The response to decanoic acid is clearly under the control of PDR1, while PDR3 deletion does not result in higher sensitivity. However, the Δpdr1-Δpdr3 double mutant is more sensitive to decanoic acid than the Δpdr1 mutant, indicating a slight role of PDR3. Moreover, the deletion of STB5 also lowers strain resistance to decanoic acid. This transcription factor is known to form a heterodimer with Pdr1p but not with Pdr3p and to regulate the pentose phosphate pathway and NADPH production in response to oxidative stress (25). Three other transcription factors are clearly involved in response to decanoic acid, namely, NRG1, OAF1, and PIP2.

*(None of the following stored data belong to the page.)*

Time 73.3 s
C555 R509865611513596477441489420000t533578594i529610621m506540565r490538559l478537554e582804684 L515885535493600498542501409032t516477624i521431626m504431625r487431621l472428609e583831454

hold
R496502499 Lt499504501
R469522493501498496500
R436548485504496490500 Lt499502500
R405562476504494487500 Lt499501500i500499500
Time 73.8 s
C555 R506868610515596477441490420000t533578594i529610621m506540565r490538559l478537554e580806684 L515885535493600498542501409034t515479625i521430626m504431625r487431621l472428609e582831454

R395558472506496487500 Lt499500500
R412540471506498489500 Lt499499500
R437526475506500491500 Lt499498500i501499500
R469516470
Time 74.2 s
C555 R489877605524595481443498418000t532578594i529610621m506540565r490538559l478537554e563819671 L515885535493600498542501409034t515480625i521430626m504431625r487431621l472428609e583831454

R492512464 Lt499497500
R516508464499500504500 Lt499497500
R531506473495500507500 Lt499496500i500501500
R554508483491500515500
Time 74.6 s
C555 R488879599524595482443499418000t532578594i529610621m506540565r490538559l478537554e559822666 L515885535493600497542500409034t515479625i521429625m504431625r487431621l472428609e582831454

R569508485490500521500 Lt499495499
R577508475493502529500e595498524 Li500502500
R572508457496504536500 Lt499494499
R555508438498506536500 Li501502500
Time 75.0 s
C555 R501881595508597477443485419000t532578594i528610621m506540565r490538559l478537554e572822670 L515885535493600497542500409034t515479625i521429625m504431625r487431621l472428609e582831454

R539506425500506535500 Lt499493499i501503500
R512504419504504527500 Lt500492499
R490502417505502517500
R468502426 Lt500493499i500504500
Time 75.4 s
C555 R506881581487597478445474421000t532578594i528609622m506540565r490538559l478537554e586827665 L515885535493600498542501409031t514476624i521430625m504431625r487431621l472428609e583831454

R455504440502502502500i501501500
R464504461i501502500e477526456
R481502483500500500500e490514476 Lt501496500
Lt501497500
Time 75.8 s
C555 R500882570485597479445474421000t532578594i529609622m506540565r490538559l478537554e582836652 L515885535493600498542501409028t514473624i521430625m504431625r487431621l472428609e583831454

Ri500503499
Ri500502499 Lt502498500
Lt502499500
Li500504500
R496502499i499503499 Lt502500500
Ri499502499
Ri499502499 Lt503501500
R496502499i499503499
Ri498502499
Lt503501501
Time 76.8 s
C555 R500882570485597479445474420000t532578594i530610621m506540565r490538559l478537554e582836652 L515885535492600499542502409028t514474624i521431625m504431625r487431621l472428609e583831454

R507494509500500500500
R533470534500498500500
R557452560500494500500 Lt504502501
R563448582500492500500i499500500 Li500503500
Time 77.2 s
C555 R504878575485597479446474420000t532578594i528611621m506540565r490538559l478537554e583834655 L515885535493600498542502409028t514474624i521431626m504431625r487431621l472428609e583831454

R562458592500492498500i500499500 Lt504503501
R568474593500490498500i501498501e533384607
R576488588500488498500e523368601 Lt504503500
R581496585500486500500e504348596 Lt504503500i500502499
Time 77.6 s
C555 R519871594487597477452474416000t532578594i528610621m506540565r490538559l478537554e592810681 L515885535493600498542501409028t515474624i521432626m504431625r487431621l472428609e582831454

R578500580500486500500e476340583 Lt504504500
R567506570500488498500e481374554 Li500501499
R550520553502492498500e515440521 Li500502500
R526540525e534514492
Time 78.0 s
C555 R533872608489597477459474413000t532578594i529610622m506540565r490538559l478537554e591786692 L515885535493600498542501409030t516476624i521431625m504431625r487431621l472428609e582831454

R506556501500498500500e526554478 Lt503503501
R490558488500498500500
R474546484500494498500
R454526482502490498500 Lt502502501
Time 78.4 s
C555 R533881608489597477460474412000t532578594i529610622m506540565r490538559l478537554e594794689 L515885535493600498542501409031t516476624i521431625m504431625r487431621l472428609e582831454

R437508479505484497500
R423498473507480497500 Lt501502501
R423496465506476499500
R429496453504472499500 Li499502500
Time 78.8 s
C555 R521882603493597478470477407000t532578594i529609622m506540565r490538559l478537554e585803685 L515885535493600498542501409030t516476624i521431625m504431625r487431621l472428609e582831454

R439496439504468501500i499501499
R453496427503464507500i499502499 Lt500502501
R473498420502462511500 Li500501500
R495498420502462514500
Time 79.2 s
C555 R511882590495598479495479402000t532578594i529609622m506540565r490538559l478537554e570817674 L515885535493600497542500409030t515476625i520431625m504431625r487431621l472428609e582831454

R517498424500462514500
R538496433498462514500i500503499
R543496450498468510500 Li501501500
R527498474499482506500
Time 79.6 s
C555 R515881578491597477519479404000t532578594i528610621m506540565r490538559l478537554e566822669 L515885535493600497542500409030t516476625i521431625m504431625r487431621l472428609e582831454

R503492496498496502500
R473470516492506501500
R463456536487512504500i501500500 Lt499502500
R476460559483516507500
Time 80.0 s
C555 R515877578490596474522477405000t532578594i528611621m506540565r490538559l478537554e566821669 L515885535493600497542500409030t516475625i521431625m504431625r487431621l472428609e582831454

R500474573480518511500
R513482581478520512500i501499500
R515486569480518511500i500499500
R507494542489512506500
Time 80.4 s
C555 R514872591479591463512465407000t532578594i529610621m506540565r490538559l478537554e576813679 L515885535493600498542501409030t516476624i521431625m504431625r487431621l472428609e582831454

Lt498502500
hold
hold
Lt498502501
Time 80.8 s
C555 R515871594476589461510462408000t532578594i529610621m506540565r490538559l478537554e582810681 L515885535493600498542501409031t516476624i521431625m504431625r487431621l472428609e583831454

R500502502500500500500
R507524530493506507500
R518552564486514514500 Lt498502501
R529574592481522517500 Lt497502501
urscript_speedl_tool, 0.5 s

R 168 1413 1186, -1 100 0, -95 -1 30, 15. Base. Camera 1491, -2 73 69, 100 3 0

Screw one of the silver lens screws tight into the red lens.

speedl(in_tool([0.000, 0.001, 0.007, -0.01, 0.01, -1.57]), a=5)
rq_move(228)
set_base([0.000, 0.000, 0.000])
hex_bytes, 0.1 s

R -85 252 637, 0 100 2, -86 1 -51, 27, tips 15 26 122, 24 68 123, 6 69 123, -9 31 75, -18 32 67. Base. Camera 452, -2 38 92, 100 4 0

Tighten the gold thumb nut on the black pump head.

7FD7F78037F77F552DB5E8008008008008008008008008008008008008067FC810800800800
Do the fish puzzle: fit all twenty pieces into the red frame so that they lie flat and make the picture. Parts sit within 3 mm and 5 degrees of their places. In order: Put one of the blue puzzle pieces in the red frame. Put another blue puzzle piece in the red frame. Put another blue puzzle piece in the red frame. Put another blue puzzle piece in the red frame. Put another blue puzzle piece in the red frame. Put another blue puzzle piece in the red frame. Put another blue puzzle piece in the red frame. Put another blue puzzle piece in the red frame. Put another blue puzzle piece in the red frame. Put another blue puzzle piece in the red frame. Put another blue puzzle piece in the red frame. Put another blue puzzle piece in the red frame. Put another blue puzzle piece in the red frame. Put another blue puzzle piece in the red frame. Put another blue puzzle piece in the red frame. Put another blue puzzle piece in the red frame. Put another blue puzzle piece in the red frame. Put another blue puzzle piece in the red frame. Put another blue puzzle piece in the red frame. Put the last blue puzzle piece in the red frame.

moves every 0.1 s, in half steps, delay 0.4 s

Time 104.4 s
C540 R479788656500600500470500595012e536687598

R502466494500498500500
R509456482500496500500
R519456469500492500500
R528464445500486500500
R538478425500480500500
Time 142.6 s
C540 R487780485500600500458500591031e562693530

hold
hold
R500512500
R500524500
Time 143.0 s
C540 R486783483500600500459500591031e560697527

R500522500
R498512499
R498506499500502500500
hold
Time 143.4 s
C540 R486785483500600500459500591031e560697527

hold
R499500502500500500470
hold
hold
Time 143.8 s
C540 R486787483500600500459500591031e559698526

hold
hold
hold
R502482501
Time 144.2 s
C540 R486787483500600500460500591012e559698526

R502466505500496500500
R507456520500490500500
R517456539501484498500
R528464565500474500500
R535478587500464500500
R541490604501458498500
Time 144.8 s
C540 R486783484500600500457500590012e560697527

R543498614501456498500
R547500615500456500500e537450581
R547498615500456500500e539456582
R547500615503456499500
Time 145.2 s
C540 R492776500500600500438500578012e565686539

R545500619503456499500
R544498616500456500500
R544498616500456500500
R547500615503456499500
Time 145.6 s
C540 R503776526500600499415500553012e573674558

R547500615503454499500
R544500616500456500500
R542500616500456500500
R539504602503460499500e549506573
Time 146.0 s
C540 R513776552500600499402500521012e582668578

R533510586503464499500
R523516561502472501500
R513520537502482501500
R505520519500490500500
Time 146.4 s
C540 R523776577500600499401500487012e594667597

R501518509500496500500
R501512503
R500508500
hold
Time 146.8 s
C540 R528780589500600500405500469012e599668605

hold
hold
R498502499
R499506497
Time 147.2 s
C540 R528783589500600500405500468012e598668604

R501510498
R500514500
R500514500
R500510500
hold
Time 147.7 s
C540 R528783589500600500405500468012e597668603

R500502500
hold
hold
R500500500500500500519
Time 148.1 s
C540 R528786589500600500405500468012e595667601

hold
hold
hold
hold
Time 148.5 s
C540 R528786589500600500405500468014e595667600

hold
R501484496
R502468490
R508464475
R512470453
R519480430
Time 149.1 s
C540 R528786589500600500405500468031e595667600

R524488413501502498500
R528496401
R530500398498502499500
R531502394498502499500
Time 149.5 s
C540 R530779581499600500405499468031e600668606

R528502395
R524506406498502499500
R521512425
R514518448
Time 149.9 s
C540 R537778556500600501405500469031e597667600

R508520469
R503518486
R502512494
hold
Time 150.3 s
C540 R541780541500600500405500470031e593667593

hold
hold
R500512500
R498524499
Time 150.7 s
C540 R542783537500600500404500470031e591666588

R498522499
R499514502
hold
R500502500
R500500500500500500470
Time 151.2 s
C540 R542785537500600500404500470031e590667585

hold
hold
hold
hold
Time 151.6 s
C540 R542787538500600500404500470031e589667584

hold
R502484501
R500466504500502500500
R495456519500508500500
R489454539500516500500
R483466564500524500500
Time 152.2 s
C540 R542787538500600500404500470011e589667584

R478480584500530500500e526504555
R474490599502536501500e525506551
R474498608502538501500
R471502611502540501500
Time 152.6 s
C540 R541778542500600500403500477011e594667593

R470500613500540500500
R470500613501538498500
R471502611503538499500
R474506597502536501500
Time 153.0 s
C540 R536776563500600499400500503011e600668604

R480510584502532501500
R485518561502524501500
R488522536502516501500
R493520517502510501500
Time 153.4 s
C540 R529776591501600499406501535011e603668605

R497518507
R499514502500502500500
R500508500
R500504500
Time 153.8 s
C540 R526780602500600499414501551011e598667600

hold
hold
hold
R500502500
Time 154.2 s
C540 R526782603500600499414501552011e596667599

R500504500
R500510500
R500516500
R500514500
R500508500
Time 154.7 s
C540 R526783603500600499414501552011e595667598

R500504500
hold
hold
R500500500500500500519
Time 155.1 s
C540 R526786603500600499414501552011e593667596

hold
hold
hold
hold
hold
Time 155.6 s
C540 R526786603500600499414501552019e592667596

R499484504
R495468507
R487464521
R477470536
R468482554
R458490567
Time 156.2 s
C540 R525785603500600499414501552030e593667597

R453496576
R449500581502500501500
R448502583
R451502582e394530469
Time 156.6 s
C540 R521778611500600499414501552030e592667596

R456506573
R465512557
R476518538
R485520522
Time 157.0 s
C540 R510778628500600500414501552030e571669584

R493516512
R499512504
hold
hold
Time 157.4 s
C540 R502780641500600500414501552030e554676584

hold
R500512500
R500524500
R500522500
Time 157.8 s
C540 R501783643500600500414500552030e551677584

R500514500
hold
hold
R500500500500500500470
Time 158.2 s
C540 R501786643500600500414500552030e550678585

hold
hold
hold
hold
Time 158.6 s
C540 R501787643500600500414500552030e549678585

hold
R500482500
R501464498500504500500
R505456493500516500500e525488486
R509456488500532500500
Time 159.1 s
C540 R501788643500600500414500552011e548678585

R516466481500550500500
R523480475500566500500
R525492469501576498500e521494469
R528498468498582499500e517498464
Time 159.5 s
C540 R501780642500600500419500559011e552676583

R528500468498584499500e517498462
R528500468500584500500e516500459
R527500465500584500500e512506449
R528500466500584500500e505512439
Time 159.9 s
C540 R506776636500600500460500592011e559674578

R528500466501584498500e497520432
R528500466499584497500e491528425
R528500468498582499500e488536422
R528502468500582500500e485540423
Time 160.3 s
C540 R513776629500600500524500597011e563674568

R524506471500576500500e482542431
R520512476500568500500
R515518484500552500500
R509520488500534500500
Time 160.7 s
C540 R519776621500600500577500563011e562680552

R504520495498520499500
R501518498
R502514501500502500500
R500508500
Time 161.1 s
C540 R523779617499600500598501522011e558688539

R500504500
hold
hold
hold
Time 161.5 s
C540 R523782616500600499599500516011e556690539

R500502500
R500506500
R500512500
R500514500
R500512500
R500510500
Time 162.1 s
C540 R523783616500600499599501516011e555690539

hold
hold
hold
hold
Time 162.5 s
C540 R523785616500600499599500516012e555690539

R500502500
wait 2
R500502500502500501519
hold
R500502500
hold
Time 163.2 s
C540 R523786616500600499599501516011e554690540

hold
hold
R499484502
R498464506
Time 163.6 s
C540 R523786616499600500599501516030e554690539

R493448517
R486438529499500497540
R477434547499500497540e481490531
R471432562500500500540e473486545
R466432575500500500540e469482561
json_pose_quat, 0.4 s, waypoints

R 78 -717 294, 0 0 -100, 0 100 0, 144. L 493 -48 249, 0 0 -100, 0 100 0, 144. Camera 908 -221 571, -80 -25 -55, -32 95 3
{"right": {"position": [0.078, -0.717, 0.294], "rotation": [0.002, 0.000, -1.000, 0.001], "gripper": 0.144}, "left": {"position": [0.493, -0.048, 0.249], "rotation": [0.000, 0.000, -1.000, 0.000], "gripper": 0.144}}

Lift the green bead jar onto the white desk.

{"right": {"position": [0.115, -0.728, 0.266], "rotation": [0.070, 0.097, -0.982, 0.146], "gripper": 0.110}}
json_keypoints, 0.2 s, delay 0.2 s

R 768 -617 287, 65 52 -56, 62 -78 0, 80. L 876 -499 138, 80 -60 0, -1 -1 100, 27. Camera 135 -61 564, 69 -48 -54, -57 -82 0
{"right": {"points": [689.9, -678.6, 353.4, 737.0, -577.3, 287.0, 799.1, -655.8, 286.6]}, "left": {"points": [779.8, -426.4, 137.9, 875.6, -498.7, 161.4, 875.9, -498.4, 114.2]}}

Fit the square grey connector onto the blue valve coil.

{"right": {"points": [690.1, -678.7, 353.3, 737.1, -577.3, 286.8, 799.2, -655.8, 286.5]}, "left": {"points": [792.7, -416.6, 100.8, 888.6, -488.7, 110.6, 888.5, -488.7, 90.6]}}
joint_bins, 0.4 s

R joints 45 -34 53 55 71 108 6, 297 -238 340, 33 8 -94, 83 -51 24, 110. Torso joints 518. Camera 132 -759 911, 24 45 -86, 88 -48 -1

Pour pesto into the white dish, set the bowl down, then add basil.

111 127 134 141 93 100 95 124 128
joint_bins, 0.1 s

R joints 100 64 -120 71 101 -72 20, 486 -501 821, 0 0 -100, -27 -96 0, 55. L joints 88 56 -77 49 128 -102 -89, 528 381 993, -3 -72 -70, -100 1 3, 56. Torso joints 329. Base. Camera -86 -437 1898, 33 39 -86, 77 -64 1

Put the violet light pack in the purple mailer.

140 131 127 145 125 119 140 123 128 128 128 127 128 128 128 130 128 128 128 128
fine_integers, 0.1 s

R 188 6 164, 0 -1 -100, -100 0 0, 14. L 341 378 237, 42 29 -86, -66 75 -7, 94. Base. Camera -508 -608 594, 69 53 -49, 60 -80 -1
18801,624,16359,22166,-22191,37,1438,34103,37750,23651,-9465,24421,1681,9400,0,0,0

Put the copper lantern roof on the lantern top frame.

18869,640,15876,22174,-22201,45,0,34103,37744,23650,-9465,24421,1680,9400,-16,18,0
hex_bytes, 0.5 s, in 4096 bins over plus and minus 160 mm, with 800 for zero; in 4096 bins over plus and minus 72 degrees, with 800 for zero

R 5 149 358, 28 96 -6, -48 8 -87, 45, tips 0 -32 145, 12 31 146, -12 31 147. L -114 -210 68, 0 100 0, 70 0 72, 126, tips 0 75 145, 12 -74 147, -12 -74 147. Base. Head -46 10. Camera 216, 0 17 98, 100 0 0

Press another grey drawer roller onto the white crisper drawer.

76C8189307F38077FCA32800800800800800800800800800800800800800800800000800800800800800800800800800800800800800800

Finally, the deletion of MSN2 (but not MSN4) or YAP1 seems to have little effect on decanoic acid resistance.
We also tested some other genes already described to be involved in weak acid resistance or in lipophilic compound resistance. We observed that PDR16 deletion had an impact on octanoic acid resistance, while the deletion of the homologous PDR17 gene had no impact.
Finally, SOD1 deletion had a drastic effect on both octanoic and decanoic acid sensitivity, while SOD2 deletion had no impact on these phenotypes.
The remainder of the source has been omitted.